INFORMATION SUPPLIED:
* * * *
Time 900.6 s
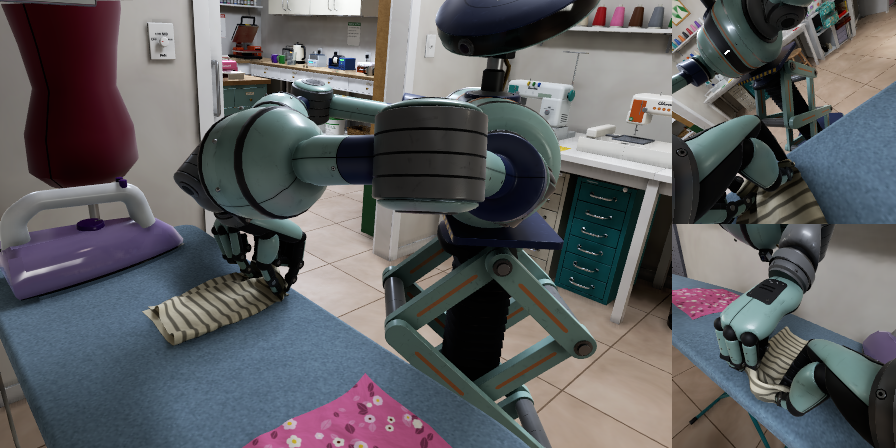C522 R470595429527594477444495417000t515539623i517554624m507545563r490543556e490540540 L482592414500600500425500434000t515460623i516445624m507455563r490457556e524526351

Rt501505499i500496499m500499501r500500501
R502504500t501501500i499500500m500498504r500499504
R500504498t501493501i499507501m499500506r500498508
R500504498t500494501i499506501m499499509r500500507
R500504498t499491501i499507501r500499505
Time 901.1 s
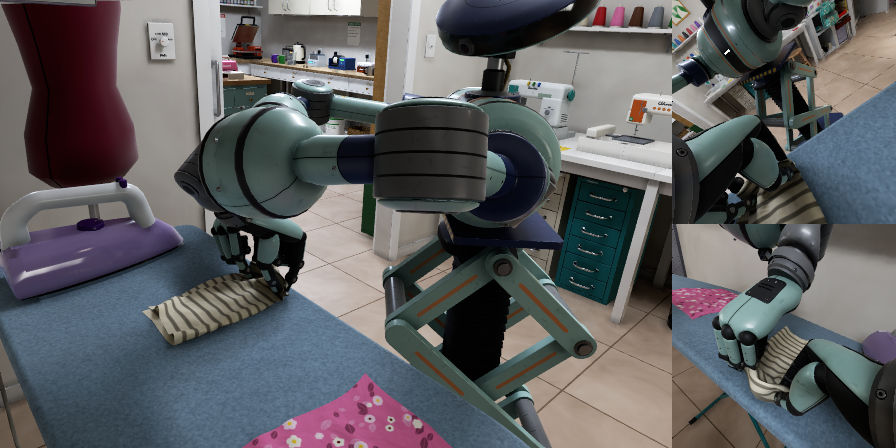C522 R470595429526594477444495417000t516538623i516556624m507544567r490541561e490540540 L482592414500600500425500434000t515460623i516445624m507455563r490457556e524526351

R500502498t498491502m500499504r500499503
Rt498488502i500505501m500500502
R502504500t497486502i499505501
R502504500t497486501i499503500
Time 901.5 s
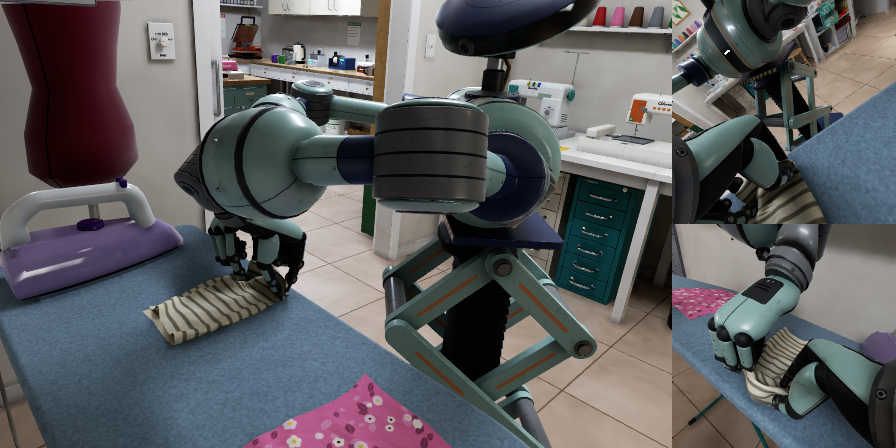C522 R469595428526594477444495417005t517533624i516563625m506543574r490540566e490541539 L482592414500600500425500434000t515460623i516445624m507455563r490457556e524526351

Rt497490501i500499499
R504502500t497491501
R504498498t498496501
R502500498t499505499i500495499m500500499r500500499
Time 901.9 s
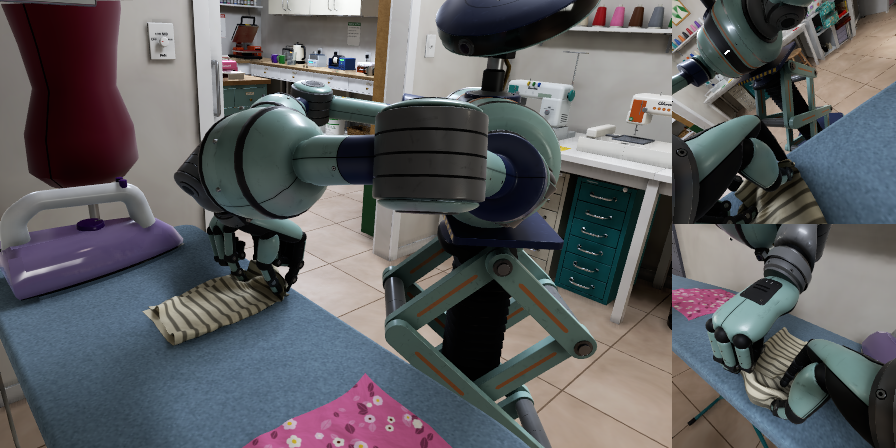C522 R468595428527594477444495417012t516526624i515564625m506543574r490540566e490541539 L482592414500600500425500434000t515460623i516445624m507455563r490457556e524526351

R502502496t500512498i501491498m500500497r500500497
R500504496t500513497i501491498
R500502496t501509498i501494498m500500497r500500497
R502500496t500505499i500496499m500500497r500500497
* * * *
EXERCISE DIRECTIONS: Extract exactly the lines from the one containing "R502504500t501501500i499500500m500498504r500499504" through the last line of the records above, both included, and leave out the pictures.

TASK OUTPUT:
R502504500t501501500i499500500m500498504r500499504
R500504498t501493501i499507501m499500506r500498508
R500504498t500494501i499506501m499499509r500500507
R500504498t499491501i499507501r500499505
Time 901.1 s
C522 R470595429526594477444495417000t516538623i516556624m507544567r490541561e490540540 L482592414500600500425500434000t515460623i516445624m507455563r490457556e524526351

R500502498t498491502m500499504r500499503
Rt498488502i500505501m500500502
R502504500t497486502i499505501
R502504500t497486501i499503500
Time 901.5 s
C522 R469595428526594477444495417005t517533624i516563625m506543574r490540566e490541539 L482592414500600500425500434000t515460623i516445624m507455563r490457556e524526351

Rt497490501i500499499
R504502500t497491501
R504498498t498496501
R502500498t499505499i500495499m500500499r500500499
Time 901.9 s
C522 R468595428527594477444495417012t516526624i515564625m506543574r490540566e490541539 L482592414500600500425500434000t515460623i516445624m507455563r490457556e524526351

R502502496t500512498i501491498m500500497r500500497
R500504496t500513497i501491498
R500502496t501509498i501494498m500500497r500500497
R502500496t500505499i500496499m500500497r500500497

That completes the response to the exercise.